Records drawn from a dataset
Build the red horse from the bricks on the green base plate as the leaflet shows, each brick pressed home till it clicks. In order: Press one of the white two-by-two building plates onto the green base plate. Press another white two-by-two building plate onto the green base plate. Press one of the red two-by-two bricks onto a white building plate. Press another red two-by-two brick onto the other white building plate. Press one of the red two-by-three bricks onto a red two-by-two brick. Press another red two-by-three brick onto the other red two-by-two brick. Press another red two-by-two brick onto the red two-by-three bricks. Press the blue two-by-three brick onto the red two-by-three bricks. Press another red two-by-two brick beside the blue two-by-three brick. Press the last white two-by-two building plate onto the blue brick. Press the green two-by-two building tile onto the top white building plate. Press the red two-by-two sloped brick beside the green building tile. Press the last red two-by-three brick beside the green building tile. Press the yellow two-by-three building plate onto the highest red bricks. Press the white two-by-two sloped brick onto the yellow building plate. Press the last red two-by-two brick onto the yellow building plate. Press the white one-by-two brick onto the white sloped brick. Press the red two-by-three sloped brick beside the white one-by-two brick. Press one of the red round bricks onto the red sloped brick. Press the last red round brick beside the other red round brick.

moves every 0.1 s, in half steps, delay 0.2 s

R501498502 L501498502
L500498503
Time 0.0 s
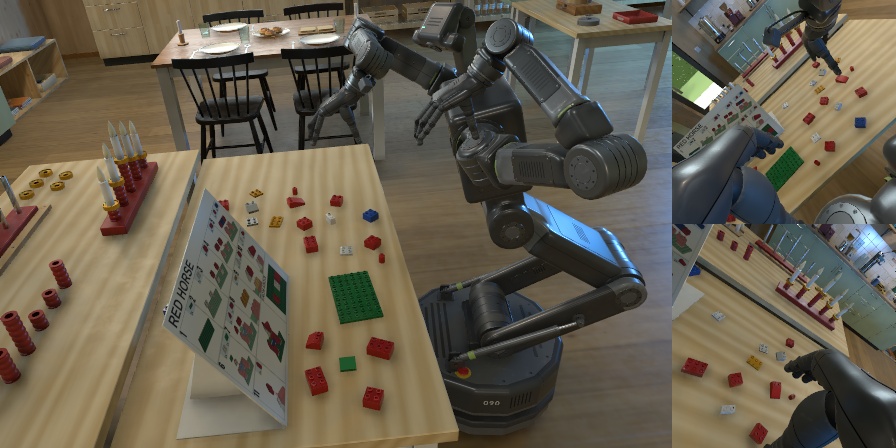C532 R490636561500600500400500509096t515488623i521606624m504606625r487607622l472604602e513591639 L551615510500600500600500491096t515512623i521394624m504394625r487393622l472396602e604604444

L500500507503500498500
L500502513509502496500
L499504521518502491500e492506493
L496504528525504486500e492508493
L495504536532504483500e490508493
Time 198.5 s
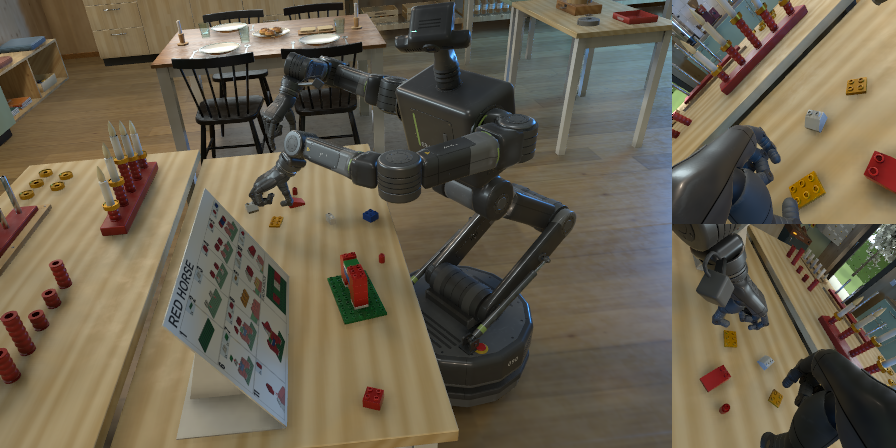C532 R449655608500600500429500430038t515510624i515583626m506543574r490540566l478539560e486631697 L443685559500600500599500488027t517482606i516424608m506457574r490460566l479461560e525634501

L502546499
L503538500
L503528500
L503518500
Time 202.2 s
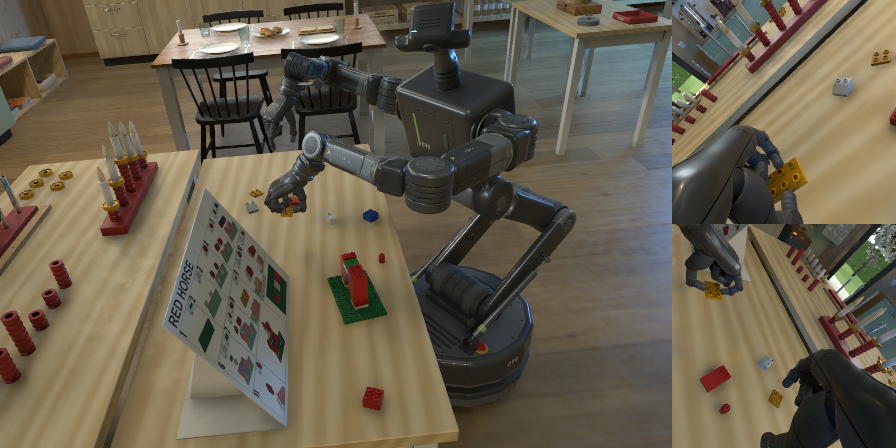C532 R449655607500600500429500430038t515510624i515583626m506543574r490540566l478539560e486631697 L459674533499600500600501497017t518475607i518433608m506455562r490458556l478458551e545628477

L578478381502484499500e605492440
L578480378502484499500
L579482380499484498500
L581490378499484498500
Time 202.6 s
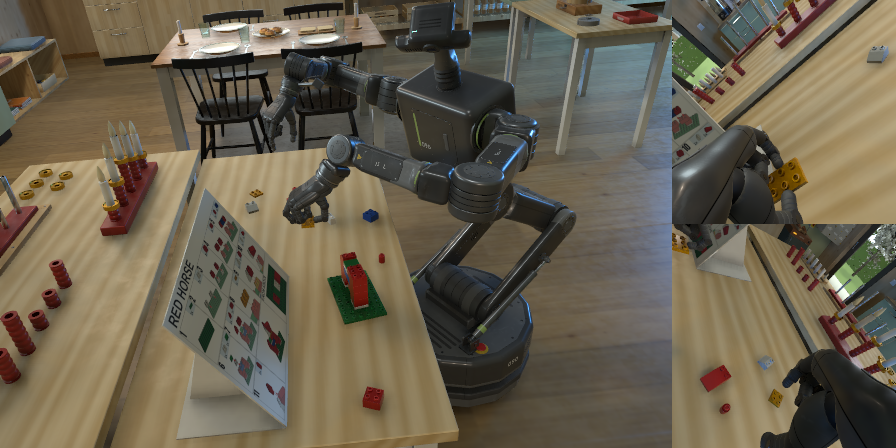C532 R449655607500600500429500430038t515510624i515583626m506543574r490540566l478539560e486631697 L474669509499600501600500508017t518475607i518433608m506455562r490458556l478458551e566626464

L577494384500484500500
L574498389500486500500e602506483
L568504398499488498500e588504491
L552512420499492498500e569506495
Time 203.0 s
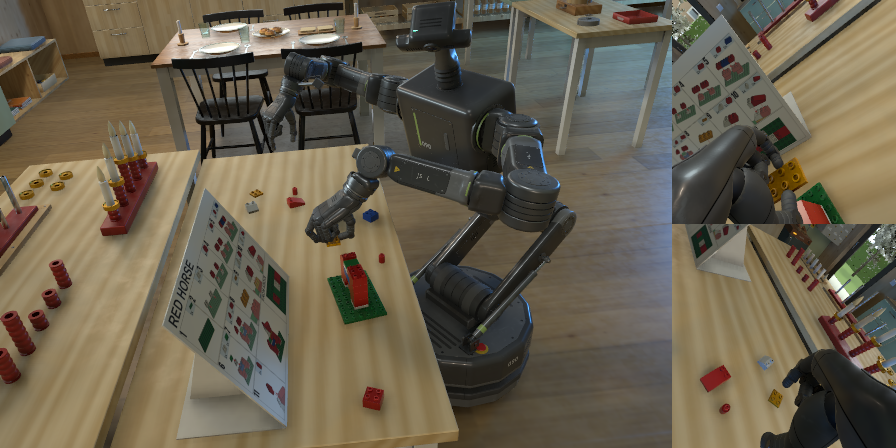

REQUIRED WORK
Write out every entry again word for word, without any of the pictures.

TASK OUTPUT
Build the red horse from the bricks on the green base plate as the leaflet shows, each brick pressed home till it clicks. In order: Press one of the white two-by-two building plates onto the green base plate. Press another white two-by-two building plate onto the green base plate. Press one of the red two-by-two bricks onto a white building plate. Press another red two-by-two brick onto the other white building plate. Press one of the red two-by-three bricks onto a red two-by-two brick. Press another red two-by-three brick onto the other red two-by-two brick. Press another red two-by-two brick onto the red two-by-three bricks. Press the blue two-by-three brick onto the red two-by-three bricks. Press another red two-by-two brick beside the blue two-by-three brick. Press the last white two-by-two building plate onto the blue brick. Press the green two-by-two building tile onto the top white building plate. Press the red two-by-two sloped brick beside the green building tile. Press the last red two-by-three brick beside the green building tile. Press the yellow two-by-three building plate onto the highest red bricks. Press the white two-by-two sloped brick onto the yellow building plate. Press the last red two-by-two brick onto the yellow building plate. Press the white one-by-two brick onto the white sloped brick. Press the red two-by-three sloped brick beside the white one-by-two brick. Press one of the red round bricks onto the red sloped brick. Press the last red round brick beside the other red round brick.

moves every 0.1 s, in half steps, delay 0.2 s

R501498502 L501498502
L500498503
Time 0.0 s
C532 R490636561500600500400500509096t515488623i521606624m504606625r487607622l472604602e513591639 L551615510500600500600500491096t515512623i521394624m504394625r487393622l472396602e604604444

L500500507503500498500
L500502513509502496500
L499504521518502491500e492506493
L496504528525504486500e492508493
L495504536532504483500e490508493
Time 198.5 s
C532 R449655608500600500429500430038t515510624i515583626m506543574r490540566l478539560e486631697 L443685559500600500599500488027t517482606i516424608m506457574r490460566l479461560e525634501

L502546499
L503538500
L503528500
L503518500
Time 202.2 s
C532 R449655607500600500429500430038t515510624i515583626m506543574r490540566l478539560e486631697 L459674533499600500600501497017t518475607i518433608m506455562r490458556l478458551e545628477

L578478381502484499500e605492440
L578480378502484499500
L579482380499484498500
L581490378499484498500
Time 202.6 s
C532 R449655607500600500429500430038t515510624i515583626m506543574r490540566l478539560e486631697 L474669509499600501600500508017t518475607i518433608m506455562r490458556l478458551e566626464

L577494384500484500500
L574498389500486500500e602506483
L568504398499488498500e588504491
L552512420499492498500e569506495
Time 203.0 s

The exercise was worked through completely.